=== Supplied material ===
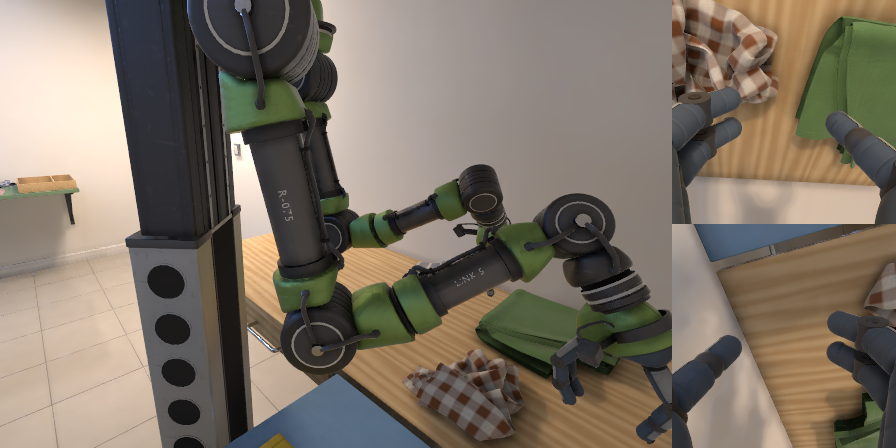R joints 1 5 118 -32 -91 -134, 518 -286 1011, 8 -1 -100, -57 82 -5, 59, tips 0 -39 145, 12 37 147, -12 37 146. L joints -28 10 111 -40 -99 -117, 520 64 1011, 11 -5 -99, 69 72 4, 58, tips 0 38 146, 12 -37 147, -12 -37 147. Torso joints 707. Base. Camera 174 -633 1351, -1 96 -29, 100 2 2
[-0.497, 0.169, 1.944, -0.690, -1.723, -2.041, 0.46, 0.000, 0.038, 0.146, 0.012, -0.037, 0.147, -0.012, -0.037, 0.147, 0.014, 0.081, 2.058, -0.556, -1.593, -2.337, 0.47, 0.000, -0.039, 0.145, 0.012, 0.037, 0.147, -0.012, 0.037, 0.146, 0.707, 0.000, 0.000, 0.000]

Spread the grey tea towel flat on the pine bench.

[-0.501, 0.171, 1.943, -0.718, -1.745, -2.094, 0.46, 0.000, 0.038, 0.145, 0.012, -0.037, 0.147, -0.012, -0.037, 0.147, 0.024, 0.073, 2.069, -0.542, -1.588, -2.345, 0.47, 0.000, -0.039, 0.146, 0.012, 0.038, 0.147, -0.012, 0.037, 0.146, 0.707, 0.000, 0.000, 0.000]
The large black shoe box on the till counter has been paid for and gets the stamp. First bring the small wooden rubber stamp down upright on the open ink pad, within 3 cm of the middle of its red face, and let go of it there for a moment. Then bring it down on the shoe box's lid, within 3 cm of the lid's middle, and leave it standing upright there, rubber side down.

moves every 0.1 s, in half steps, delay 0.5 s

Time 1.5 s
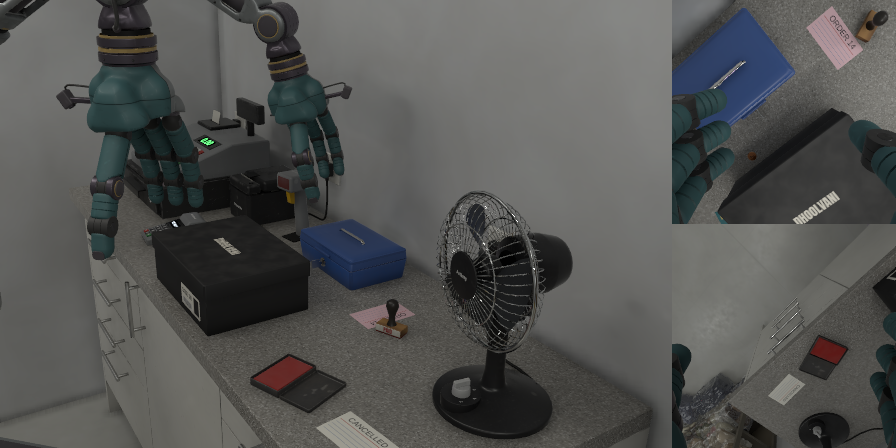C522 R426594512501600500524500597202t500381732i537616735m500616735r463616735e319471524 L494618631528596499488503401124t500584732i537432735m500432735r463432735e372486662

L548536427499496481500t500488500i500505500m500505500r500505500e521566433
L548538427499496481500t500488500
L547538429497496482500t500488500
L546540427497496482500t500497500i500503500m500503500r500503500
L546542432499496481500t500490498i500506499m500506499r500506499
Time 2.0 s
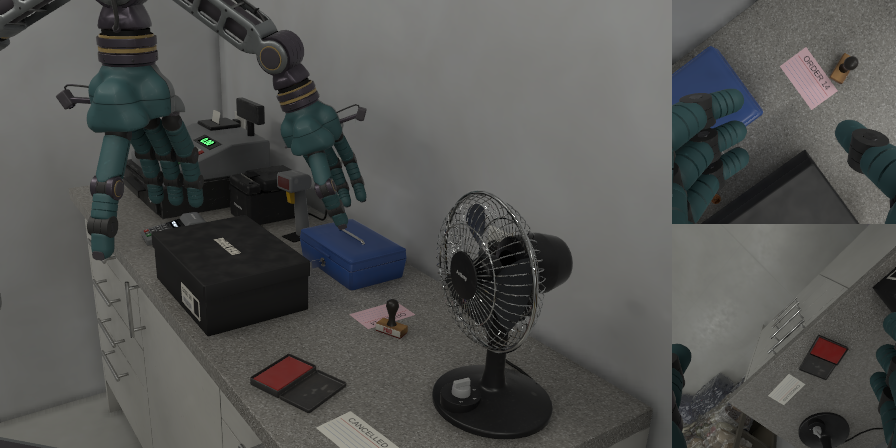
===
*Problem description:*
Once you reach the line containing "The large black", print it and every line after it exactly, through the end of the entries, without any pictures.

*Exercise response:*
The large black shoe box on the till counter has been paid for and gets the stamp. First bring the small wooden rubber stamp down upright on the open ink pad, within 3 cm of the middle of its red face, and let go of it there for a moment. Then bring it down on the shoe box's lid, within 3 cm of the lid's middle, and leave it standing upright there, rubber side down.

moves every 0.1 s, in half steps, delay 0.5 s

Time 1.5 s
C522 R426594512501600500524500597202t500381732i537616735m500616735r463616735e319471524 L494618631528596499488503401124t500584732i537432735m500432735r463432735e372486662

L548536427499496481500t500488500i500505500m500505500r500505500e521566433
L548538427499496481500t500488500
L547538429497496482500t500488500
L546540427497496482500t500497500i500503500m500503500r500503500
L546542432499496481500t500490498i500506499m500506499r500506499
Time 2.0 s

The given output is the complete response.